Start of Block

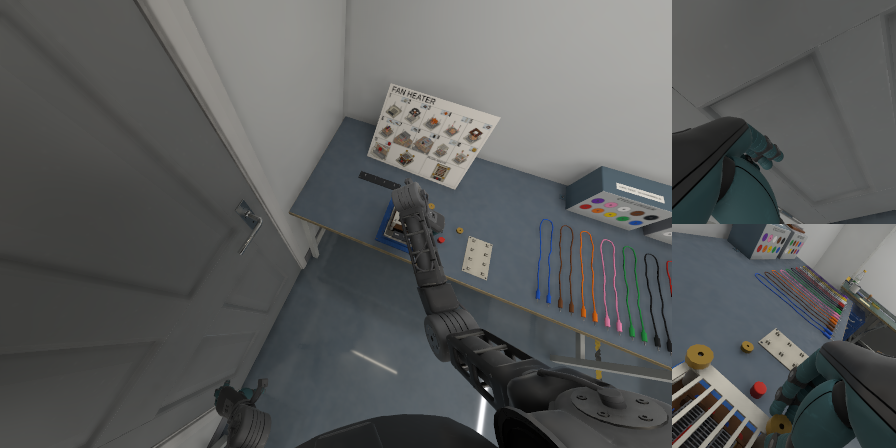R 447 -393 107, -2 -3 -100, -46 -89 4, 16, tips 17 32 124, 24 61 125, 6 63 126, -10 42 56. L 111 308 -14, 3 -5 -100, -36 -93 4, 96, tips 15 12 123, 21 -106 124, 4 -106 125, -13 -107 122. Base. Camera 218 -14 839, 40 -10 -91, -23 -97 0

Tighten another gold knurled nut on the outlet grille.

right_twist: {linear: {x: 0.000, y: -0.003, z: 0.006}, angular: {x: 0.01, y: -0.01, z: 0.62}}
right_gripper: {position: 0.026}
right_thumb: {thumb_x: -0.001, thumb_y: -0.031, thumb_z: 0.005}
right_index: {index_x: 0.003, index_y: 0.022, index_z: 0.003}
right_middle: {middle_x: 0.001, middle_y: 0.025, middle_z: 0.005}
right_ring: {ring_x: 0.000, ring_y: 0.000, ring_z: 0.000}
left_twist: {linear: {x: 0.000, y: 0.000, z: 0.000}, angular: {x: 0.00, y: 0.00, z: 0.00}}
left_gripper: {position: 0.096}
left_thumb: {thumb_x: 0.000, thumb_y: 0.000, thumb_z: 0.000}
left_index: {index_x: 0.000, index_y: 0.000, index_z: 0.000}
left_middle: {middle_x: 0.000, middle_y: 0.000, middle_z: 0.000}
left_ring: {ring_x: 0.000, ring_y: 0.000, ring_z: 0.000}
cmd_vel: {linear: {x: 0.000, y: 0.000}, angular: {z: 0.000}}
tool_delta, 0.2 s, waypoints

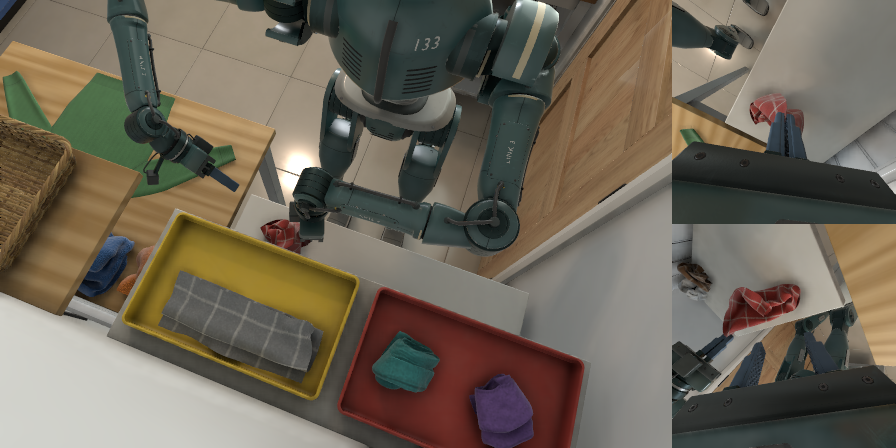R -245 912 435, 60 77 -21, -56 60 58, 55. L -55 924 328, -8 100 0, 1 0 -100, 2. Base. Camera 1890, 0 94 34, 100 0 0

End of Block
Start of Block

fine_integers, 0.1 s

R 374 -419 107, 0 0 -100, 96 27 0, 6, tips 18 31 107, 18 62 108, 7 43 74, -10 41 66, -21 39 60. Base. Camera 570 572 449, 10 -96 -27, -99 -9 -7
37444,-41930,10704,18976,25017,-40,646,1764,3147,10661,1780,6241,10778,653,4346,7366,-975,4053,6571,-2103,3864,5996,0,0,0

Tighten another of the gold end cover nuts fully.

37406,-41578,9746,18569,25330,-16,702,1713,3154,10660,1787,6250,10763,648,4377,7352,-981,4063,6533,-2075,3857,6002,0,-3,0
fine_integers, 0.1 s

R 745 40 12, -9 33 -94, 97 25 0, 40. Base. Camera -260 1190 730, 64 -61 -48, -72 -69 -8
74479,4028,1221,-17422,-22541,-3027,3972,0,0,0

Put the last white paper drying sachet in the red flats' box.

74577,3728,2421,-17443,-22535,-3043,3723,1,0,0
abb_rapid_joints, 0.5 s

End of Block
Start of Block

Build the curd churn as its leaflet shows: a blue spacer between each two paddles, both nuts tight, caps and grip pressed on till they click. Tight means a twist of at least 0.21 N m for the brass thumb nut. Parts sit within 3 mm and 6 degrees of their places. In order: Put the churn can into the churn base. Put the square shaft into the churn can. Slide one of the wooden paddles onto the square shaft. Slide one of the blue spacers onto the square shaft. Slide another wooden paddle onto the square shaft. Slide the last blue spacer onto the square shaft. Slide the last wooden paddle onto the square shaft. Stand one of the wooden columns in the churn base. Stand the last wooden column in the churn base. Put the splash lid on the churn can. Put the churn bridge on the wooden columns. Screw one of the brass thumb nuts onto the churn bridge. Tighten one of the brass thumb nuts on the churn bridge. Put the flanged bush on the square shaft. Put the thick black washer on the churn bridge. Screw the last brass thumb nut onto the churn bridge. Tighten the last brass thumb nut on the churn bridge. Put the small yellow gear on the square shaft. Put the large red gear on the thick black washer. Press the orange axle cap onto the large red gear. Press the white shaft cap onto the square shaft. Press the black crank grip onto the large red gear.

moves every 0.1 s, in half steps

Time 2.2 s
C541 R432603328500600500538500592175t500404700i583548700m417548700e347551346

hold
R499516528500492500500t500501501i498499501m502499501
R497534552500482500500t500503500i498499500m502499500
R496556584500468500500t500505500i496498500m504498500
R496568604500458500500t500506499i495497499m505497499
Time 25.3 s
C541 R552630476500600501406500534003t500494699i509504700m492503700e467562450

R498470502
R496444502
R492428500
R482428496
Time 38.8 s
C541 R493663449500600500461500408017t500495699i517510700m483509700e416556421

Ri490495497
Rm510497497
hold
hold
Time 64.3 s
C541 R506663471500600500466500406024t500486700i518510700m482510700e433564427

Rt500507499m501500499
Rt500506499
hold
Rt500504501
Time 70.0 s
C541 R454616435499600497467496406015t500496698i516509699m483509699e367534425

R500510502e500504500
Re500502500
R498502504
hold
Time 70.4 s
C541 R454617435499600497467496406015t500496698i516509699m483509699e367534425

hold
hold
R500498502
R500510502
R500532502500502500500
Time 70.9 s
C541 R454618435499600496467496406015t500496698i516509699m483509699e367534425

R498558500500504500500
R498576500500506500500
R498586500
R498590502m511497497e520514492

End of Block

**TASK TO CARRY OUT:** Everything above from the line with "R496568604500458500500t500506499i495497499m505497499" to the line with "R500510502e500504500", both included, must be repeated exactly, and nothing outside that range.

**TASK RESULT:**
R496568604500458500500t500506499i495497499m505497499
Time 25.3 s
C541 R552630476500600501406500534003t500494699i509504700m492503700e467562450

R498470502
R496444502
R492428500
R482428496
Time 38.8 s
C541 R493663449500600500461500408017t500495699i517510700m483509700e416556421

Ri490495497
Rm510497497
hold
hold
Time 64.3 s
C541 R506663471500600500466500406024t500486700i518510700m482510700e433564427

Rt500507499m501500499
Rt500506499
hold
Rt500504501
Time 70.0 s
C541 R454616435499600497467496406015t500496698i516509699m483509699e367534425

R500510502e500504500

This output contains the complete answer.